On 12/8/21 6:38 pm, David Sterba wrote:
> On Tue, Jul 27, 2021 at 03:13:03PM +0800, Desmond Cheong Zhi Xi wrote:
>> When removing a writeable device in __btrfs_free_extra_devids, the rw
>> device count should be decremented.
>>
>> This error was caught by Syzbot which reported a warning in
>> close_fs_devices because fs_devices->rw_devices was not 0 after
>> closing all devices.

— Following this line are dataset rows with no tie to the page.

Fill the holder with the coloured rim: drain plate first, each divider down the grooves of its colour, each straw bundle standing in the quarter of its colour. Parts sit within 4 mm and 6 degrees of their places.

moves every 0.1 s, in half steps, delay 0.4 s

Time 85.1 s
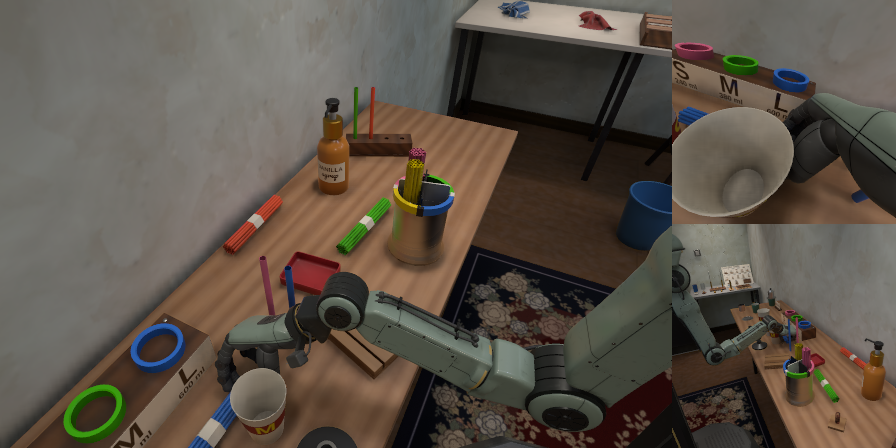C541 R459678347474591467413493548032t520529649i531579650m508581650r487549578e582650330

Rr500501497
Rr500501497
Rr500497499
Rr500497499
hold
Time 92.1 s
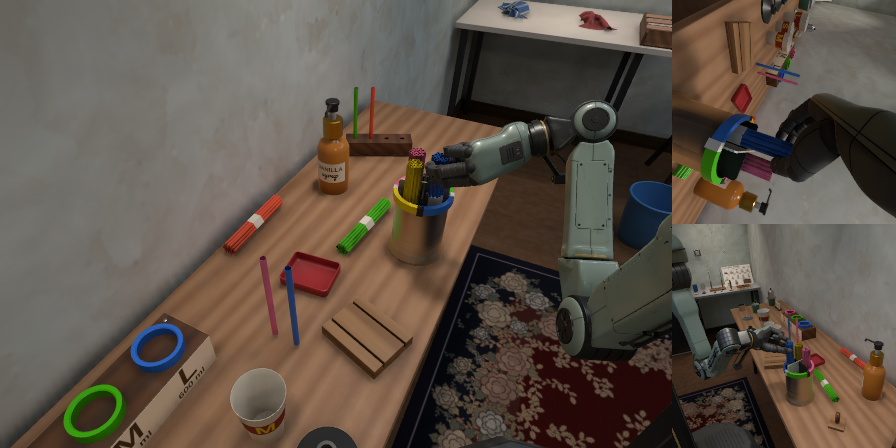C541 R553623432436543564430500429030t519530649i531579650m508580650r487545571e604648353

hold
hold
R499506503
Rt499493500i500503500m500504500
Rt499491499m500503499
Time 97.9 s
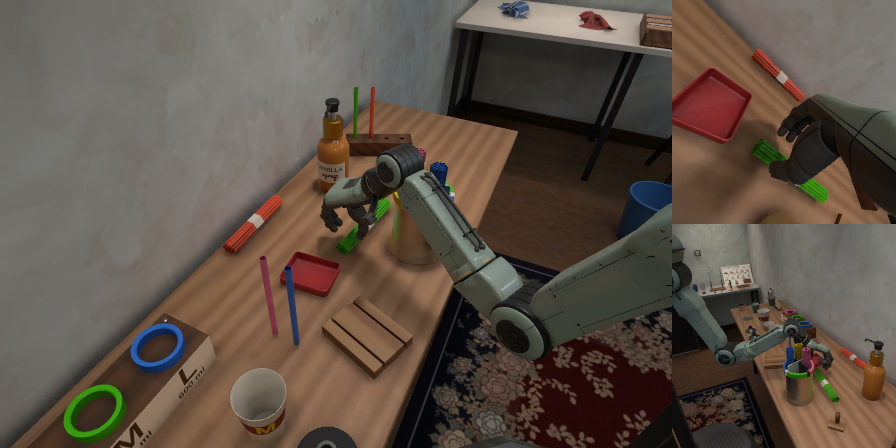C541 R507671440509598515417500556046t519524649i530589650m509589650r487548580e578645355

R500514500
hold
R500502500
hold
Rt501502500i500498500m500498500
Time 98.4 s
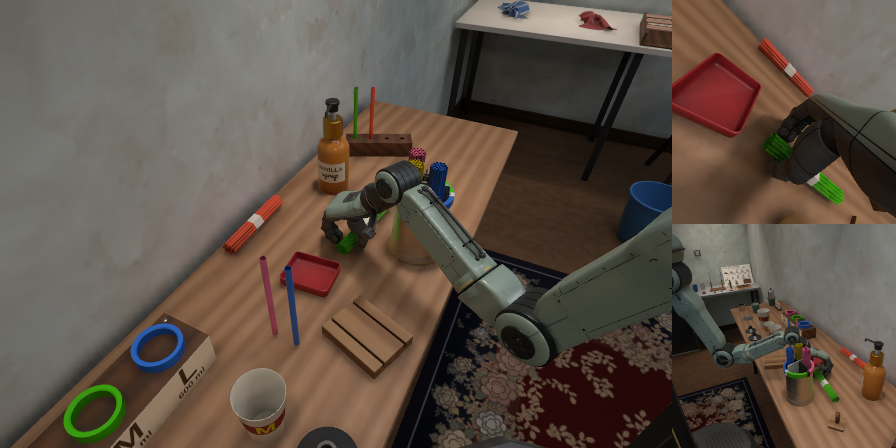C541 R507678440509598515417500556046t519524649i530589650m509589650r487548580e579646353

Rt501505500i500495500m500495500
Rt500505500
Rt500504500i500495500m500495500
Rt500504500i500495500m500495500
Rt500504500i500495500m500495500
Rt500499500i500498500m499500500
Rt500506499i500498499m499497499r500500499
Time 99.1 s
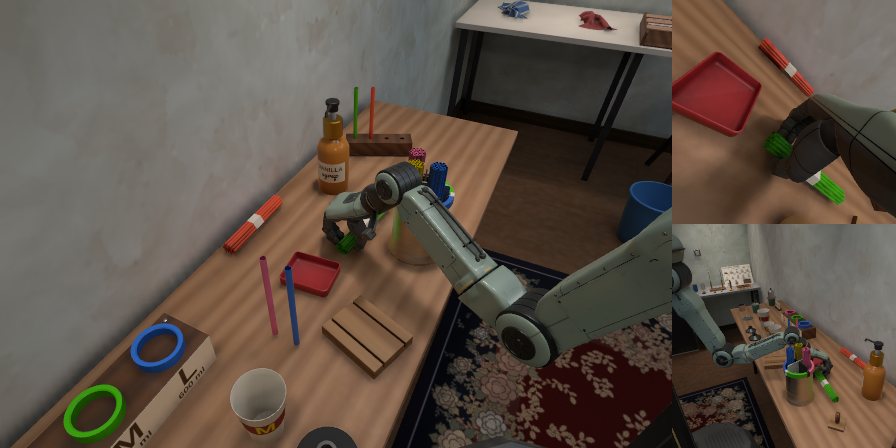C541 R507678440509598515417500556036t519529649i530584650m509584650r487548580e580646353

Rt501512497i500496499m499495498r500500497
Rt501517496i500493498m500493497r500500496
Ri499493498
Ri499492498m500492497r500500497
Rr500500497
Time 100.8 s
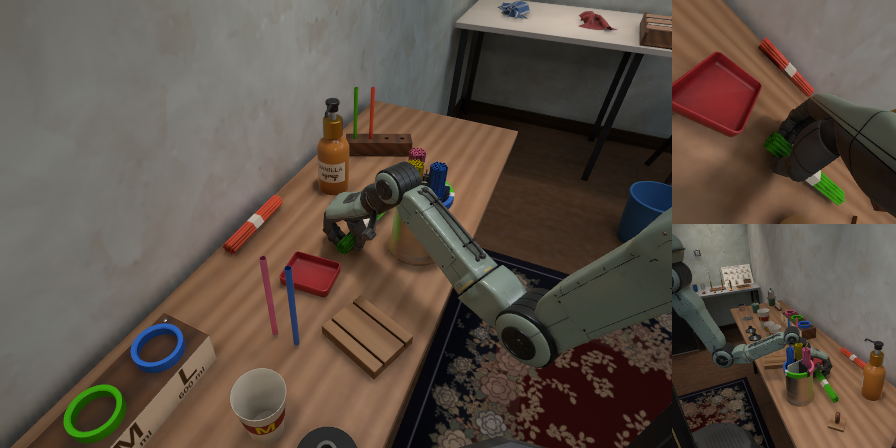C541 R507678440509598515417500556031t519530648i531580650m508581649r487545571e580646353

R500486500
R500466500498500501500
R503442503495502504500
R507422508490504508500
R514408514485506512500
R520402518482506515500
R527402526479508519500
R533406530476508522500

Here is the call trace that was observed:
>>
>>    btrfs_mount_root():
>>      btrfs_scan_one_device():
>>        device_list_add();   <---------------- device added
>>      btrfs_open_devices():
>>        open_fs_devices():
>>          btrfs_open_one_device();   <-------- writable device opened,
>> 	                                     rw device count ++
>>      btrfs_fill_super():
>>        open_ctree():
>>          btrfs_free_extra_devids():
>> 	  __btrfs_free_extra_devids();  <--- writable device removed,
>> 	                              rw device count not decremented
>> 	  fail_tree_roots:
>> 	    btrfs_close_devices():
>> 	      close_fs_devices();   <------- rw device count off by 1
>>
>> As a note, prior to commit cf89af146b7e ("btrfs: dev-replace: fail
>> mount if we don't have replace item with target device"), rw_devices
>> was decremented on removing a writable device in
>> __btrfs_free_extra_devids only if the BTRFS_DEV_STATE_REPLACE_TGT bit
>> was not set for the device. However, this check does not need to be
>> reinstated as it is now redundant and incorrect.
>>
>> In __btrfs_free_extra_devids, we skip removing the device if it is the
>> target for replacement. This is done by checking whether device->devid
>> == BTRFS_DEV_REPLACE_DEVID. Since BTRFS_DEV_STATE_REPLACE_TGT is set
>> only on the device with devid BTRFS_DEV_REPLACE_DEVID, no devices
>> should have the BTRFS_DEV_STATE_REPLACE_TGT bit set after the check,
>> and so it's redundant to test for that bit.
>>
>> Additionally, following commit 82372bc816d7 ("Btrfs: make
>> the logic of source device removing more clear"), rw_devices is
>> incremented whenever a writeable device is added to the alloc
>> list (including the target device in btrfs_dev_replace_finishing), so
>> all removals of writable devices from the alloc list should also be
>> accompanied by a decrement to rw_devices.
>>
>> Fixes: cf89af146b7e ("btrfs: dev-replace: fail mount if we don't have replace item with target device")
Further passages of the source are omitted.